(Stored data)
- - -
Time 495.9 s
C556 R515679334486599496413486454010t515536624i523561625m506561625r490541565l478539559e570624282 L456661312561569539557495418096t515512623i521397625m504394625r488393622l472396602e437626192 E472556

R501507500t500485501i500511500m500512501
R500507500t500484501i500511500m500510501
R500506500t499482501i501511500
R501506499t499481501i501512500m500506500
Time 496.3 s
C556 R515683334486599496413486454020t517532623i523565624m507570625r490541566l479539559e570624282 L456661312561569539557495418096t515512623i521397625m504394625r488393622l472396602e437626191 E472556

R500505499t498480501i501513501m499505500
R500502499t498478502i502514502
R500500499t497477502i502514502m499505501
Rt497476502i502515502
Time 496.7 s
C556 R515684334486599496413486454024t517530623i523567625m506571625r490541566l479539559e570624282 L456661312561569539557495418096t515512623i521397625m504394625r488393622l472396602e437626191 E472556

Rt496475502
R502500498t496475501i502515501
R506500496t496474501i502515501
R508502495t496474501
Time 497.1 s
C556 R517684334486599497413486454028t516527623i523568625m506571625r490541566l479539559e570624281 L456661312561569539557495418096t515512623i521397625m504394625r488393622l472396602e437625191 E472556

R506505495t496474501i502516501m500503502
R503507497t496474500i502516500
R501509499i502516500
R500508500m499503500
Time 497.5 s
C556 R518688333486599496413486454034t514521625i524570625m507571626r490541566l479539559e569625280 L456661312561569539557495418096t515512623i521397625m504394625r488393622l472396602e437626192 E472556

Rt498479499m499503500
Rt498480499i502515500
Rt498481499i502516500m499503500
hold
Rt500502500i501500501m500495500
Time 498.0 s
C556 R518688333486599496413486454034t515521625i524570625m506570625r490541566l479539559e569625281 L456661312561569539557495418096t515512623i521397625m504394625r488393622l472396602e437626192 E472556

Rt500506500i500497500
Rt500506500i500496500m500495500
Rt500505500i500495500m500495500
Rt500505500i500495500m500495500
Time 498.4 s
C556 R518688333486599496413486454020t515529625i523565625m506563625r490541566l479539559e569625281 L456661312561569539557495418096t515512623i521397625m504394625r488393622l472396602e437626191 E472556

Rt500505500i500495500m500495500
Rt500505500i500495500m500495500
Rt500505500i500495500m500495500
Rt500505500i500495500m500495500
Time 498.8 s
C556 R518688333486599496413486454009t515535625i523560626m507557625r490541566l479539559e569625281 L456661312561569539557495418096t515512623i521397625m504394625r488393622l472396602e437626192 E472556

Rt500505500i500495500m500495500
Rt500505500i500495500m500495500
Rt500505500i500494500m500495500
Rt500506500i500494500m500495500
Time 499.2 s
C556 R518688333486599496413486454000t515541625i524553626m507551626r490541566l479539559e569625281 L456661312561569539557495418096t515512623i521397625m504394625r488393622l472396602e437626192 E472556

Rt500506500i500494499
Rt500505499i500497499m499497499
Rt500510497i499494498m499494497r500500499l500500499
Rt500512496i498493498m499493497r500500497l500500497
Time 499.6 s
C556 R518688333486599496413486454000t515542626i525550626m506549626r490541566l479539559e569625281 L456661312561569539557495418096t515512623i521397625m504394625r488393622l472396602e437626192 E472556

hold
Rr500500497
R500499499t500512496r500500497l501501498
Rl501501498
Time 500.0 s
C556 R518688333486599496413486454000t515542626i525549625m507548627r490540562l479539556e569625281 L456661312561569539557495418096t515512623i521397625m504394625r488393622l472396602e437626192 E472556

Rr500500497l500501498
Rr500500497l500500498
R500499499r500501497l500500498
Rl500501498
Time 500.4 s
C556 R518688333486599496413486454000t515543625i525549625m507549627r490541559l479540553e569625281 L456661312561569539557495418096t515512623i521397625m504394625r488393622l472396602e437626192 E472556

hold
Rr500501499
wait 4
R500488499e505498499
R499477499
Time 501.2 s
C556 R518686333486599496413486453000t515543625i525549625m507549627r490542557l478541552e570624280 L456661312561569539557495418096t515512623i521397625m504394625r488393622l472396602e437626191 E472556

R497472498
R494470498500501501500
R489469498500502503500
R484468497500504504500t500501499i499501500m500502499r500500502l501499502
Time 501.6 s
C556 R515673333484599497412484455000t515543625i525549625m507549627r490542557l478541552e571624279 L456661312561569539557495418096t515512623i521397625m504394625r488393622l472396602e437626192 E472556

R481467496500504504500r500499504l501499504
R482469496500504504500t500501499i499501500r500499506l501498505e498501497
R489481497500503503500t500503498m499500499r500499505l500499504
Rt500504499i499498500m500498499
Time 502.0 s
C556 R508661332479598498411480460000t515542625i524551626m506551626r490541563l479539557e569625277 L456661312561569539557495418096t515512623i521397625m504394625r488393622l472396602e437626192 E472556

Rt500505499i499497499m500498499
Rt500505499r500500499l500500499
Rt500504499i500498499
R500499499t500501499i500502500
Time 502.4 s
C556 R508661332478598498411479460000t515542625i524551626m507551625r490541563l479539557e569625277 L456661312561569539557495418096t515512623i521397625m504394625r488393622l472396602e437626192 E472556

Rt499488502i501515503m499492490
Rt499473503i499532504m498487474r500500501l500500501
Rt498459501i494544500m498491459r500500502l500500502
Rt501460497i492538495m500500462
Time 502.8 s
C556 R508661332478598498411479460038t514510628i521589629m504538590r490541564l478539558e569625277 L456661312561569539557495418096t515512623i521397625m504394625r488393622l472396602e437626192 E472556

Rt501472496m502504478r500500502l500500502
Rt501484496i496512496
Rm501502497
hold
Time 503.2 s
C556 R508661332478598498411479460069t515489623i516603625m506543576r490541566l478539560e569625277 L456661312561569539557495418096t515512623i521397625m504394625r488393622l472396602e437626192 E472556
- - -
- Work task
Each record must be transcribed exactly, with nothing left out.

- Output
Time 495.9 s
C556 R515679334486599496413486454010t515536624i523561625m506561625r490541565l478539559e570624282 L456661312561569539557495418096t515512623i521397625m504394625r488393622l472396602e437626192 E472556

R501507500t500485501i500511500m500512501
R500507500t500484501i500511500m500510501
R500506500t499482501i501511500
R501506499t499481501i501512500m500506500
Time 496.3 s
C556 R515683334486599496413486454020t517532623i523565624m507570625r490541566l479539559e570624282 L456661312561569539557495418096t515512623i521397625m504394625r488393622l472396602e437626191 E472556

R500505499t498480501i501513501m499505500
R500502499t498478502i502514502
R500500499t497477502i502514502m499505501
Rt497476502i502515502
Time 496.7 s
C556 R515684334486599496413486454024t517530623i523567625m506571625r490541566l479539559e570624282 L456661312561569539557495418096t515512623i521397625m504394625r488393622l472396602e437626191 E472556

Rt496475502
R502500498t496475501i502515501
R506500496t496474501i502515501
R508502495t496474501
Time 497.1 s
C556 R517684334486599497413486454028t516527623i523568625m506571625r490541566l479539559e570624281 L456661312561569539557495418096t515512623i521397625m504394625r488393622l472396602e437625191 E472556

R506505495t496474501i502516501m500503502
R503507497t496474500i502516500
R501509499i502516500
R500508500m499503500
Time 497.5 s
C556 R518688333486599496413486454034t514521625i524570625m507571626r490541566l479539559e569625280 L456661312561569539557495418096t515512623i521397625m504394625r488393622l472396602e437626192 E472556

Rt498479499m499503500
Rt498480499i502515500
Rt498481499i502516500m499503500
hold
Rt500502500i501500501m500495500
Time 498.0 s
C556 R518688333486599496413486454034t515521625i524570625m506570625r490541566l479539559e569625281 L456661312561569539557495418096t515512623i521397625m504394625r488393622l472396602e437626192 E472556

Rt500506500i500497500
Rt500506500i500496500m500495500
Rt500505500i500495500m500495500
Rt500505500i500495500m500495500
Time 498.4 s
C556 R518688333486599496413486454020t515529625i523565625m506563625r490541566l479539559e569625281 L456661312561569539557495418096t515512623i521397625m504394625r488393622l472396602e437626191 E472556

Rt500505500i500495500m500495500
Rt500505500i500495500m500495500
Rt500505500i500495500m500495500
Rt500505500i500495500m500495500
Time 498.8 s
C556 R518688333486599496413486454009t515535625i523560626m507557625r490541566l479539559e569625281 L456661312561569539557495418096t515512623i521397625m504394625r488393622l472396602e437626192 E472556

Rt500505500i500495500m500495500
Rt500505500i500495500m500495500
Rt500505500i500494500m500495500
Rt500506500i500494500m500495500
Time 499.2 s
C556 R518688333486599496413486454000t515541625i524553626m507551626r490541566l479539559e569625281 L456661312561569539557495418096t515512623i521397625m504394625r488393622l472396602e437626192 E472556

Rt500506500i500494499
Rt500505499i500497499m499497499
Rt500510497i499494498m499494497r500500499l500500499
Rt500512496i498493498m499493497r500500497l500500497
Time 499.6 s
C556 R518688333486599496413486454000t515542626i525550626m506549626r490541566l479539559e569625281 L456661312561569539557495418096t515512623i521397625m504394625r488393622l472396602e437626192 E472556

hold
Rr500500497
R500499499t500512496r500500497l501501498
Rl501501498
Time 500.0 s
C556 R518688333486599496413486454000t515542626i525549625m507548627r490540562l479539556e569625281 L456661312561569539557495418096t515512623i521397625m504394625r488393622l472396602e437626192 E472556

Rr500500497l500501498
Rr500500497l500500498
R500499499r500501497l500500498
Rl500501498
Time 500.4 s
C556 R518688333486599496413486454000t515543625i525549625m507549627r490541559l479540553e569625281 L456661312561569539557495418096t515512623i521397625m504394625r488393622l472396602e437626192 E472556

hold
Rr500501499
wait 4
R500488499e505498499
R499477499
Time 501.2 s
C556 R518686333486599496413486453000t515543625i525549625m507549627r490542557l478541552e570624280 L456661312561569539557495418096t515512623i521397625m504394625r488393622l472396602e437626191 E472556

R497472498
R494470498500501501500
R489469498500502503500
R484468497500504504500t500501499i499501500m500502499r500500502l501499502
Time 501.6 s
C556 R515673333484599497412484455000t515543625i525549625m507549627r490542557l478541552e571624279 L456661312561569539557495418096t515512623i521397625m504394625r488393622l472396602e437626192 E472556

R481467496500504504500r500499504l501499504
R482469496500504504500t500501499i499501500r500499506l501498505e498501497
R489481497500503503500t500503498m499500499r500499505l500499504
Rt500504499i499498500m500498499
Time 502.0 s
C556 R508661332479598498411480460000t515542625i524551626m506551626r490541563l479539557e569625277 L456661312561569539557495418096t515512623i521397625m504394625r488393622l472396602e437626192 E472556

Rt500505499i499497499m500498499
Rt500505499r500500499l500500499
Rt500504499i500498499
R500499499t500501499i500502500
Time 502.4 s
C556 R508661332478598498411479460000t515542625i524551626m507551625r490541563l479539557e569625277 L456661312561569539557495418096t515512623i521397625m504394625r488393622l472396602e437626192 E472556

Rt499488502i501515503m499492490
Rt499473503i499532504m498487474r500500501l500500501
Rt498459501i494544500m498491459r500500502l500500502
Rt501460497i492538495m500500462
Time 502.8 s
C556 R508661332478598498411479460038t514510628i521589629m504538590r490541564l478539558e569625277 L456661312561569539557495418096t515512623i521397625m504394625r488393622l472396602e437626192 E472556

Rt501472496m502504478r500500502l500500502
Rt501484496i496512496
Rm501502497
hold
Time 503.2 s
C556 R508661332478598498411479460069t515489623i516603625m506543576r490541566l478539560e569625277 L456661312561569539557495418096t515512623i521397625m504394625r488393622l472396602e437626192 E472556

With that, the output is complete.